Only two discordant culture-negative, but iNtRON assay PCR-positive results were observed among the vanA-positive specimens. Nonviable or viable but non-culturable (VBNC) Enterococcus spp. may cause culture-negative, but PCR-positive results [18, 19]. Enterococcal VBNC cells are a potential risk for human health in that they might constitute a reservoir of infectious bacteria involved in disease transmission and persistence. In addition, the difference in stool density of VRE in rectal swab samples can influence the sensitivity of the tests [11, 20]. A transport system for rectal swab samples consists of two cotton swabs; therefore, the VRE stool density in each swab may be different. The use of a cotton swab with a low density of VRE in culture or PCR assay may cause a false-negative test result. On the other hand, non-enterococcal isolates harboring vanA genes may contribute to false-positive PCR results. Albeit in limited numbers, Bacillus circulans, Arcanobacterium haemolyticum, Oerskovia turbata, and Staphylococcus aureus have been reported to acquire vanA genes [11, 21, 22, 23, 24, 25]. However, compared to the previous study on performance of the iNtRON assay [12], the present study did not detect significantly more patients as VRE carriers via this assay than culture methods alone.
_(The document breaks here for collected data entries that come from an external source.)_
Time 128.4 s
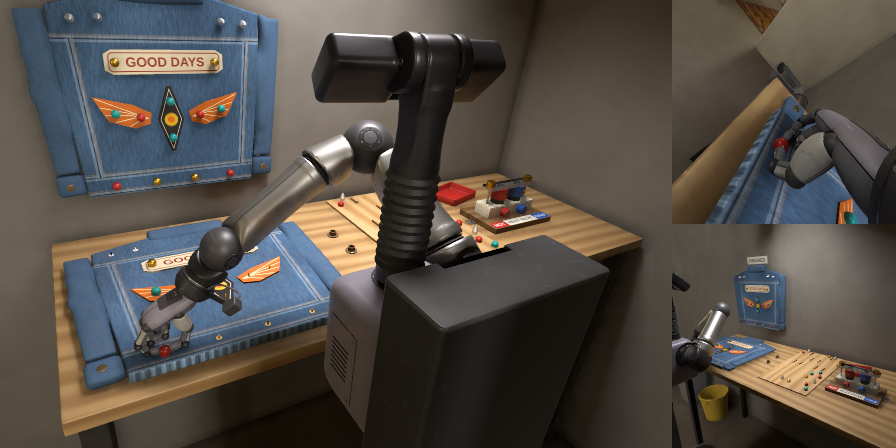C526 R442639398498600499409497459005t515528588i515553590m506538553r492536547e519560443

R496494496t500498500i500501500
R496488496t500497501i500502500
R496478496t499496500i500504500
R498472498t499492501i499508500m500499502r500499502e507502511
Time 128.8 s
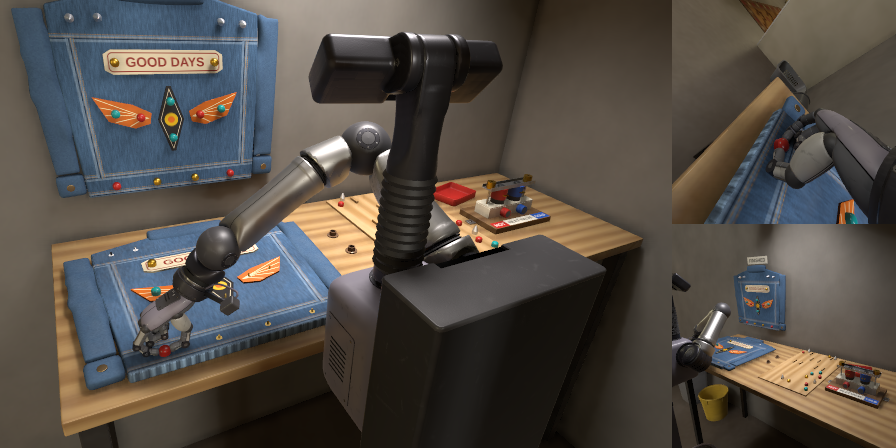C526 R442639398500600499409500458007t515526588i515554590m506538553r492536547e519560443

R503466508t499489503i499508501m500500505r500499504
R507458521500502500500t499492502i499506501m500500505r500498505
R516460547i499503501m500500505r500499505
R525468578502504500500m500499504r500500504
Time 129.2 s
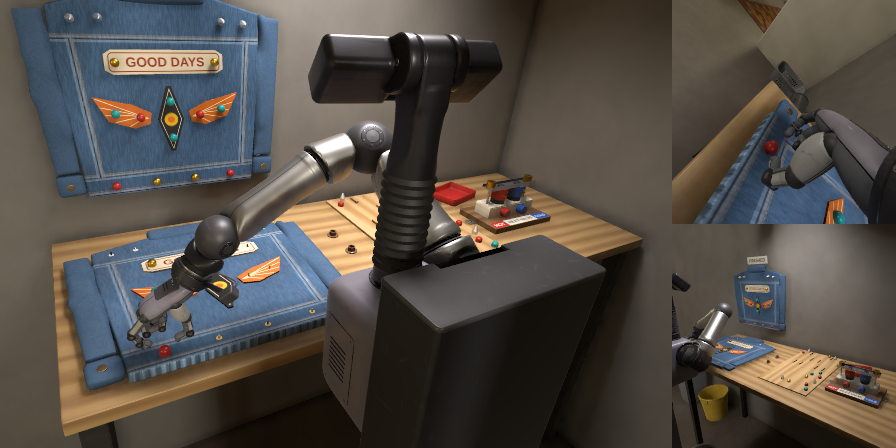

This may be due to differences among the surveillance specimens used for the study. We did not include the specimens that were obtained from patients for follow-up VRE surveillance. The iNtRON assay has an advantage in workload compared to the Seeplex assay. Given that the Seeplex assay requires agarosegel detection following PCR, the iNtRON assay requires less time and labor than does the Seeplex assay. The turnaround times of the iNtRON and Seeplex assays from DNA isolation to test results were less than 2.5 hr and 3.5 hr, respectively. In addition, iNtRON is a closed PCR system with a reduced chance of amplicon contamination.

The present study has some limitations. First, no vanB-type VRE were detected during the study period. In our study, pre-selected VRE strains on chromogen agar plates were subsequently cultured on blood agar plates with vancomycin disks. This would initially suppress vanB-type VRE with low to intermediate levels of vancomycin resistance. However, the prevalence of vanB-type VRE in Korea is extremely low; the outbreak or colonization of vanB-type VRE has been reported only in a limited number of studies [26, 27, 28, 29]. Second, the present study employed only multiplex real-time PCR assays following culture in enrichment broth. We did not undertake direct detection of vanA/vanB genes in rectal swabs without enrichment.

To conclude, the overall performance of the iNtRON assay is comparable to that of the Seeplex assay and a chromogenic agar-based culture method for prompt identification of VRE-colonized patients in hospitals. This assay could be an alternative or supportive method for effective control of nosocomial VRE infection.